The aerospace and defense (A&D) project we work are different from IT projects for several reasons:
- Mission - there is usually a clear cut mission? Fly to Mars, build and fly some kind of machine, build some kind of software that flies or works on the ground processing data from flying machines. This "Concept of Operations" approach to defining the mission, along with the Statement of Objectives, the Mission Description and other "descriptions" of what done looks like are the shared communications between user and supplier.
- Firm Fixed Price Plus Fee (FFPPF) - many contracts today are semi-fixed price. The control of funds is a critical success factor. Incentives for performance is common. Technical Performance Measures along with Testable Requirements are the starting points for a conversation about "what are the units of measure of success?"
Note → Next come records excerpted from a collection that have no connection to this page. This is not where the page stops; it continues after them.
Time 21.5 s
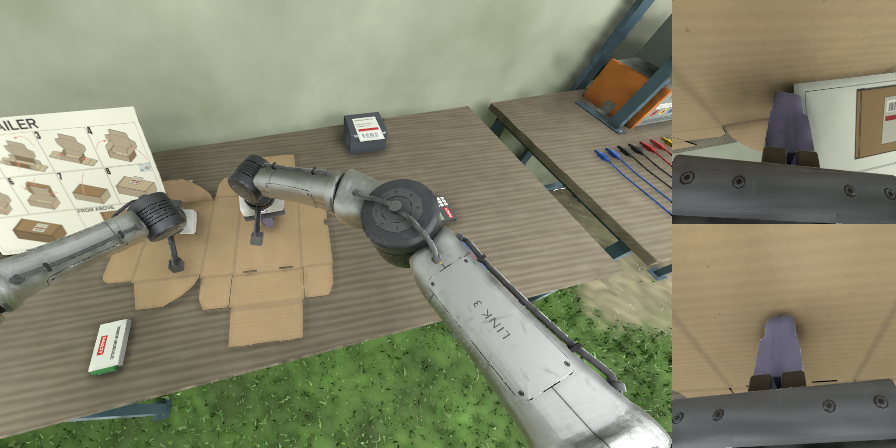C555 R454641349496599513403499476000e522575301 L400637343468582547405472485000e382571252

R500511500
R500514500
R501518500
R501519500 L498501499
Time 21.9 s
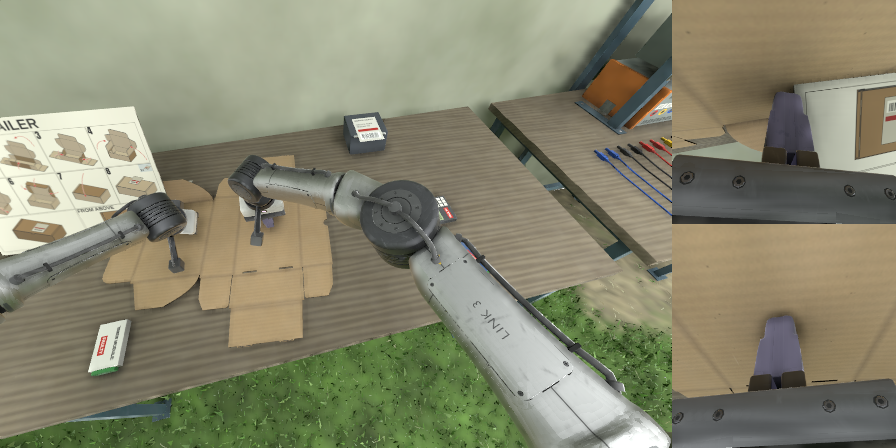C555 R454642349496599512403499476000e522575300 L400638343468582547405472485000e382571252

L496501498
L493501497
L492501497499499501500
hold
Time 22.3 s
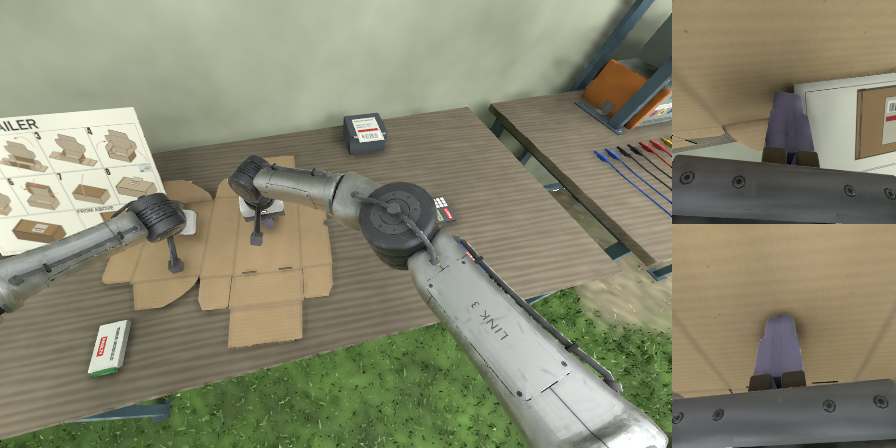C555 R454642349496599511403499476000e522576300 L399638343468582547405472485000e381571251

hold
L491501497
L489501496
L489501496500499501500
- Safety and Mission Assurance - with expensive machines comes expensive failures. At worst people die. At best they almost die. The concept that a separate, independent, informed observer that asks the question - "will this thing actually work when it's done?" is the starting point of Mission Assurance.
- Systems Engineering - the systems engineering paradigm is the basis of A&D projects. It starts with requirements allocation and ends with end-to-end integration testing. Along the way is interface management, trade studies and lots and lots of conversations about the behavior of the "system."
- Accountability to the end customer - the war fighter, astronaut, ship's captain, ... are all customers. The providers are accountable to the users.
So what's missing from the typical IT "train wreck" we see in enterprise development? Ask if any of the above are present in any form? They don't have to be full DoD compliant. Just some form, any form.